Cricket is Such a Big Deal Here 

April 9, 2024

Step into the historic Sydney Cricket Ground (SCG) and immerse yourself in a journey through time and sport.
Discover the timeless charm of the Members Pavilion and the Ladies Pavilion, pay homage to cricketing legend Richie Benaud, and experience the blend of tradition and modernity that defines this iconic venue.

Here’s what I thought about cricket before this day: It’s a game where guys dress up like they’re about to attend the world’s most formal picnic but end up playing with a bat and a ball instead. Players decked out in all-white gear, as if they missed the memo that they were going to get grass stains and not attending a tea party.  

In this sport one team tries to hit a ball with a flat bat – yes, flat, because apparently, round bats were too mainstream. They smack the ball and run back and forth between two sticks in the ground. Running in circles is just not how gentlemen do it, I guess. 

Then, there’s the bowler (yes, that’s what he’s called) who does this funny run-up as if he’s about to launch into space but instead throws the ball in the most complicated way possible. And everyone’s clapping and cheering for what looks like a missed throw. Oh, and if the ball hits the sticks, it’s a big deal. Like, celebration time. But if you’re like me and knows nothing of this sport, you might just wonder why knocking over some sticks is worth a high-five. 

The fielders, oh, they’re a spectacle! Diving and jumping around, making catches that sometimes look more like accidental dance moves. And they do this for hours and hours. In fact, something called a “Test-Game” (nobody really knows why) takes five days. Yes, days! When I heard this, I was shocked and thought that it must be because it’s a sport that was invented before Netflix, and they had no idea how to fill their time. 

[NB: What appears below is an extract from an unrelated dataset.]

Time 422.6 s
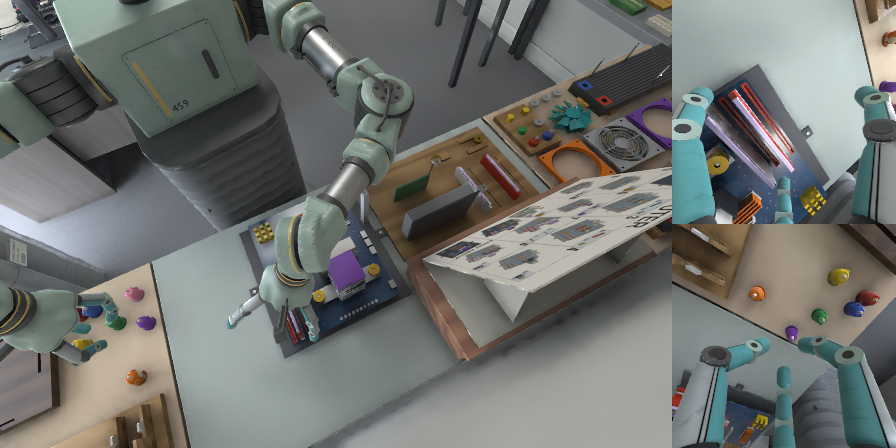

But the best part? The breaks. Lunch breaks and tea breaks. This game is designed around mealtimes. Because nothing says “tough sport” like stopping for scones and tea. 

It’s a marathon of formal attire, running for reasons beyond my understanding, and celebrating the little things – like not letting a ball hit your sticks.  

Today is all about cricket. I’m invited to an important cricket game between Australia and South Africa at a legendary stadium in Sydney, Australia.  

Let’s see if I appreciate the sport more – and maybe even understand a bit of what it’s all about, by the end of this episode.  

As I walk into the Sydney Cricket Ground (SCG), it’s like stepping into a whole new world.

The place is huge, with a big circular design and green seats everywhere you look.

There are jumbo screens, so no one misses a thing, showing close-ups and replays. You can feel the buzz in the air in this modern stadium, as everyone is excited, and the game is already in full swing. It’s loud, with fans cheering and chatting, the kind of noise that gets your heart racing.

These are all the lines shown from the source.